Due to the overload of today’s networks, it is more and more important for the internet service providers to analyse the quality parameters of user experience. Since the measurement of subjective user experience is too time-consuming, they rely on quantitative data estimation based on traffic patterns.
This method can be used easily because of the operation of the HTTP protocol, where each object is downloaded in a separate flow without using encryption. Due to the latest trends in browsers new protocols like SPDY and QUIC appeared. The common feature of these protocols is that the web objects are downloaded in single multiplexed flow over an encrypted channel, making it difficult to estimate the page load time based on traffic patterns.

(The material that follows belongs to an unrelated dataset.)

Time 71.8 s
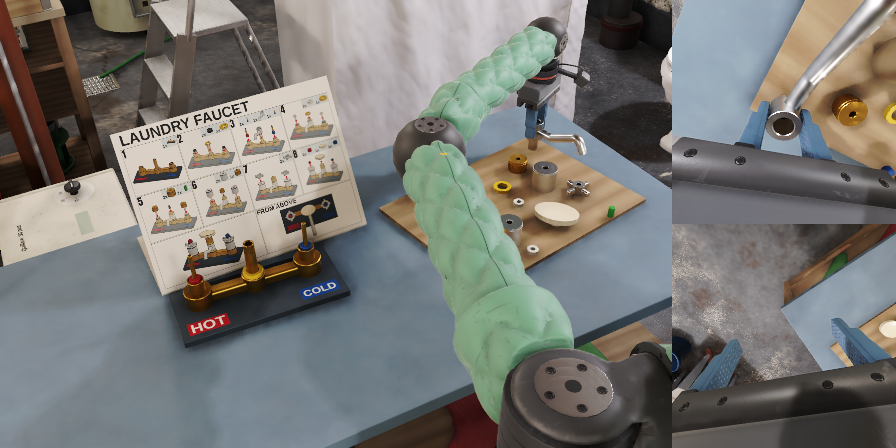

Moreover, conventional analysis methods cannot keep up with the ever-changing web traffic thus researchers turned to Machine Learning (ML) methods which was proven to work successfully in many areas. The advantage of ML methods is by using them we have the possibility to process big data which would be almost impossible using traditional methods. Recent literature showed that ML algorithms are suitable for measuring Quality of Experience (QoE) of online video watching and also for network traffic identification. On the basis of these researches, I believe that ML algorithms can be used successfully for predicting the page load times as well.

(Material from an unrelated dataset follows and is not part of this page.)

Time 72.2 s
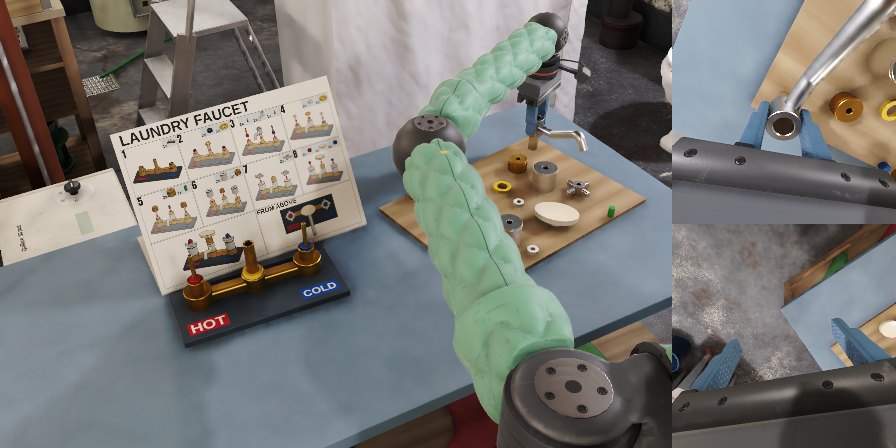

I developed a framework in which websites download parameters can be measured by automatically browsing with Google Chrome while the network traffic is captured. I created my own database using the website download parameters and the associated traffic patterns and then I analysed them with ML algorithms. The trained algorithm is suitable to estimate whether the user is satisfied with the loading speed of the website based on the first few packets in the traffic stream. The other important advantage of the created framework is that we can obtain the necessary estimation earlier than the loading of website is completed. We can achieve this because we don’t need to analyse all the packet of a certain web flow.
Using the created framework, service providers can obtain information about network parameters without user interaction, thus they can get information earlier about the potential problems and they can use this information to optimize their network.